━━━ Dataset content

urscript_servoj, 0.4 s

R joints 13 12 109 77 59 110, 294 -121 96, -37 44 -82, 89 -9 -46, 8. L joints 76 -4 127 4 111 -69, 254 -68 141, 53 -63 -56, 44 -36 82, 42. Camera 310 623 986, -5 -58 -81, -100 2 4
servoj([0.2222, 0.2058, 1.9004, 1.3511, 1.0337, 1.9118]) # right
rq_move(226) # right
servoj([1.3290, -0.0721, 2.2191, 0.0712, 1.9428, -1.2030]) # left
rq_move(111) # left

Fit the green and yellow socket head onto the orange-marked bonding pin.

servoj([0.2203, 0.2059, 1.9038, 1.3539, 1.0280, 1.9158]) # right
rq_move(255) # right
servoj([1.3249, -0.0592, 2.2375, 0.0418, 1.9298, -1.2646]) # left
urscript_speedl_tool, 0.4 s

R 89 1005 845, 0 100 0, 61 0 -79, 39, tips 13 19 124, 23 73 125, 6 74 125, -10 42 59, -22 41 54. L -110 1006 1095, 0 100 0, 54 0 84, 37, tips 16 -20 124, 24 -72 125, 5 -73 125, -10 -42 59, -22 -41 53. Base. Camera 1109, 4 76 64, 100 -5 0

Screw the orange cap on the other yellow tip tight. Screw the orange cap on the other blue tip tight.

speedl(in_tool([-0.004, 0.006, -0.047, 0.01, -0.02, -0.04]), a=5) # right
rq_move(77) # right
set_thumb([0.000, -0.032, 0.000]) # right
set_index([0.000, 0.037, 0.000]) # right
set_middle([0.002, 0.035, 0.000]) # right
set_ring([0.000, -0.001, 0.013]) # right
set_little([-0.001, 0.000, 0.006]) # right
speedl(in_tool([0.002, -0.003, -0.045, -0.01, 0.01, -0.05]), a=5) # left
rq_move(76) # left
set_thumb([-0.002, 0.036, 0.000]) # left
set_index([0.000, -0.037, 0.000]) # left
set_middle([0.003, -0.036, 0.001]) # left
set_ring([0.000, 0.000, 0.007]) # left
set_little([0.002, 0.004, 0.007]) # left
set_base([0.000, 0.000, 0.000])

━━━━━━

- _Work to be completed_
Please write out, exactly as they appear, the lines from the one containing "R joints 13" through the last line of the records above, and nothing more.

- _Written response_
R joints 13 12 109 77 59 110, 294 -121 96, -37 44 -82, 89 -9 -46, 8. L joints 76 -4 127 4 111 -69, 254 -68 141, 53 -63 -56, 44 -36 82, 42. Camera 310 623 986, -5 -58 -81, -100 2 4
servoj([0.2222, 0.2058, 1.9004, 1.3511, 1.0337, 1.9118]) # right
rq_move(226) # right
servoj([1.3290, -0.0721, 2.2191, 0.0712, 1.9428, -1.2030]) # left
rq_move(111) # left

Fit the green and yellow socket head onto the orange-marked bonding pin.

servoj([0.2203, 0.2059, 1.9038, 1.3539, 1.0280, 1.9158]) # right
rq_move(255) # right
servoj([1.3249, -0.0592, 2.2375, 0.0418, 1.9298, -1.2646]) # left
urscript_speedl_tool, 0.4 s

R 89 1005 845, 0 100 0, 61 0 -79, 39, tips 13 19 124, 23 73 125, 6 74 125, -10 42 59, -22 41 54. L -110 1006 1095, 0 100 0, 54 0 84, 37, tips 16 -20 124, 24 -72 125, 5 -73 125, -10 -42 59, -22 -41 53. Base. Camera 1109, 4 76 64, 100 -5 0

Screw the orange cap on the other yellow tip tight. Screw the orange cap on the other blue tip tight.

speedl(in_tool([-0.004, 0.006, -0.047, 0.01, -0.02, -0.04]), a=5) # right
rq_move(77) # right
set_thumb([0.000, -0.032, 0.000]) # right
set_index([0.000, 0.037, 0.000]) # right
set_middle([0.002, 0.035, 0.000]) # right
set_ring([0.000, -0.001, 0.013]) # right
set_little([-0.001, 0.000, 0.006]) # right
speedl(in_tool([0.002, -0.003, -0.045, -0.01, 0.01, -0.05]), a=5) # left
rq_move(76) # left
set_thumb([-0.002, 0.036, 0.000]) # left
set_index([0.000, -0.037, 0.000]) # left
set_middle([0.003, -0.036, 0.001]) # left
set_ring([0.000, 0.000, 0.007]) # left
set_little([0.002, 0.004, 0.007]) # left
set_base([0.000, 0.000, 0.000])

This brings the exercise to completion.